Introduction
A little weekend project. Generating award diplomas using Power Apps, Power Automate, OneDrive, and Word Template. In this post, we look at how the project is built in a step-by-step format. Hopefully, you find other use cases where this can be applied. For instance, populating Word templates such as contracts, newsletters, Christmas cards, and any type of document that have similar content and doesn’t change too much.
Table of Content
- Creating the Diploma Word Template
- Creating the Power Automate Flow for Generating Diplomas
- Creating the Power App
- GIF Walkthrough of the App
- Conclusion
Prerequisites
- A trial or environment for customizing apps and flows
- A license for Office Apps and sending emails with Outlook
- Familiar with Word Templates
- Familiar with Power Automate
- Familiar with Power Apps
Creating the Diploma Word Template
This step-by-step walk you through the process of creating a Word Template that we are going to populate with values from Power Apps.
Step 1: Open Word > Click on More Templates.
Step 2: After clicking on More templates > Search for Diploma > The search result changes to another view.
When the search result opens > Select the Diploma certificate and a dialog opens > Click Create to create a new Word file from the template.
Step 3: To be able to create a Word Template that we can populate with Power Automate we need to enable det Developer setting in Word.
Go to File > Options > Customize Ribbon > Check the Developer checkbox under Main Tabs in the dialog as seen in the image below.
Step 4: Next we are looking at how to create dynamic values that we are going to populate with Power Automate.
After adding the Developer tab and we are back at the Tempate we do the following to create a dynamics template we are going to use in Power Automate. First highlight the text we want to populate > Click on the Developer tab > Click on Aa to add text as the value to populate > Click on Properties to give the field that we are going to populate a name. This opens a dialog as can be seen in the image after the one below.
Give the control a Title and a Tag as seen in the image below and click OK.
Step 5: Proceed the same steps for all parts of the Word template we want to add dynamic values to. In this example, I added the following properties in the template as seen in the list and image below.
- FullName
- CertificationDescription
- TypeOfCertification
- DateOfCompletion
- SignedByOne
- SignedByTwo
Step 5: After adding the properties to the template Save the template and save it to your OneDrive. In this example, I’ve created a root folder named Award Generator and added the template in the root folder, and another folder for Generated Awards where all the awards is stored.
See image below for reference.
Step 6: This concludes the steps for creating a Word template with properties available to populate with Power Automate.
Creating the Power Automate Flow for Generating Diplomas
The next step, is to create a Power Automate flow that uses the Word template and populates the properties with dynamic values from the Power App.
Below is the overview of the flow, we look more into the details in the steps in this section.
Step 1:
First, we need to add the Power Apps V2 trigger. It allows as to specify the parameter in the trigger itself and here we add all the properties we added to the template, and an email property that we are using to send the award to the person we want to.
Step 2: The first actions in the flow is:
A compose action for creating a predefined naming standard for the awards, which might looks like this “2022.11.11_Chef_of_the_Year_John_Doe”. The formula used looks like the following:
// DateOfCompletion_TypeOfCertification_FullName formatDateTime(triggerBody()['text_5'],'yyyy.MM.dd')_replace(triggerBody()['text_1'],' ','_')_replace(triggerBody()['text'],' ','_')

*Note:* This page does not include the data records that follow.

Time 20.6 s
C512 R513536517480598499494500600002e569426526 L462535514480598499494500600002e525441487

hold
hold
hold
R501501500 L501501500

Further, we use the action Populate a Microsoft Word template to generate the award document with the values sent from the Power App.
Next, we create the file in the OneDrive folder we looked at earlier using the OneDrive Connector..
Step 3: The remaining steps in the flow.
Continuing, we convert the Word template to a pdf file using the action Convert Word Document to PDF.
Next, we create the PDF to the OneDrive folder and afterwards we get the content by using the action Get File Content.
Onwards, we clean up the folder by deleting the Word template that has been converted into a PDF. For deleting the fil we used the action Delete File.
The last step, is uses the action Send an email (V2) with the award PDF as an attachment.
Step 4: This concludes the part about how the Power Automate is built. Next up, is the Power App.
Creating the Power App
In this section we look at how the Power App is built. Below is an image of how the app looks.
Step 1: First we need to create the fields that we added to the Power Automate flow.
Step 2: We need to add the Power Automate flow to the Power App.
Step 3: Next, we add a call on the button Generate Award that calls the Power Automate flow with the values of all of the fields. This triggers the flow and handles all the steps from generating diplomas and sending them the email address specified in the Send To input field.
Step 3: These are the main parts of the app and concludes the section. Next up, is a gif of how the app looks like when running.
GIF Walkthrough of the App
This section contains a gif showing how it looks like when you run it.
Conclusion
Too sum up, this was a little fun project to test out how to populate Word Templates using Power Automate.